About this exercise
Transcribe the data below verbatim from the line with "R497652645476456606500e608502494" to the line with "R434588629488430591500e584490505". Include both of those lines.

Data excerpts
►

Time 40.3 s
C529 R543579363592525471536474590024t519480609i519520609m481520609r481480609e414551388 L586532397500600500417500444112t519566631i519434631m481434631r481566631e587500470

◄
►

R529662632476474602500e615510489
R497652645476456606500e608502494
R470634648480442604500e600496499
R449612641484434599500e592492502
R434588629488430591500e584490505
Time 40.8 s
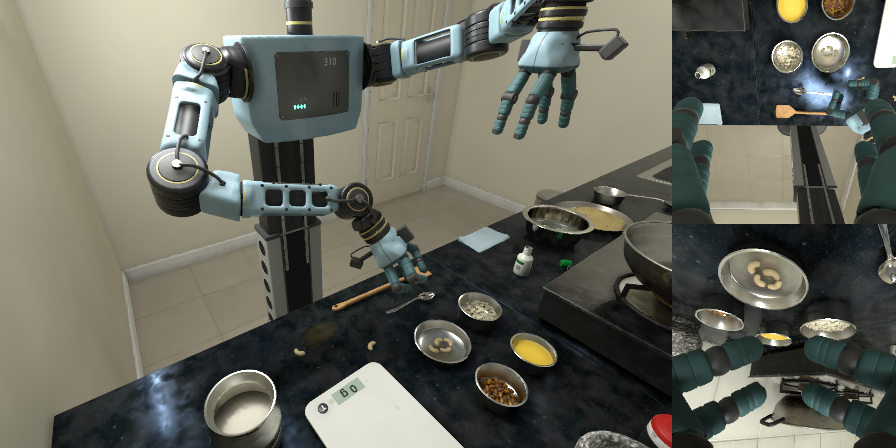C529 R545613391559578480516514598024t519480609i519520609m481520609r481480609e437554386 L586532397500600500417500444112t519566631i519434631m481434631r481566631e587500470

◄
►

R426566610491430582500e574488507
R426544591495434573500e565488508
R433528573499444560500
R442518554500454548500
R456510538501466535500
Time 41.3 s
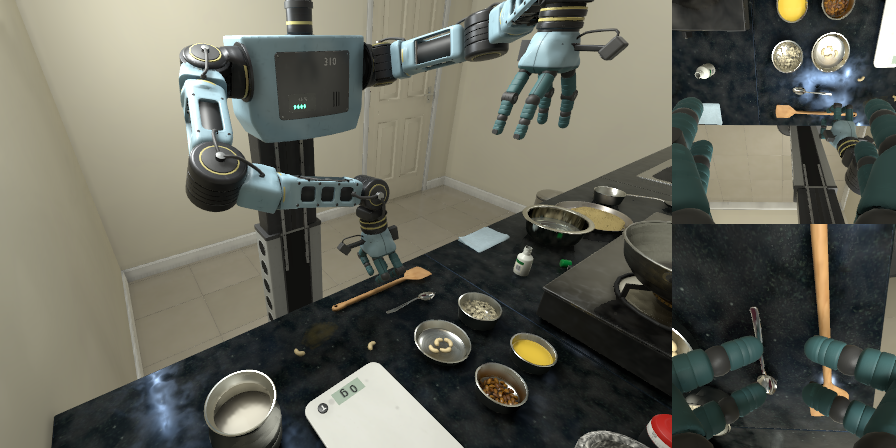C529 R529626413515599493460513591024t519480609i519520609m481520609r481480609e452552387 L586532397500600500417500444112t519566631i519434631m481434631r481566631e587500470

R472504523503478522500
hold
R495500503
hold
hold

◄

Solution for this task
R497652645476456606500e608502494
R470634648480442604500e600496499
R449612641484434599500e592492502
R434588629488430591500e584490505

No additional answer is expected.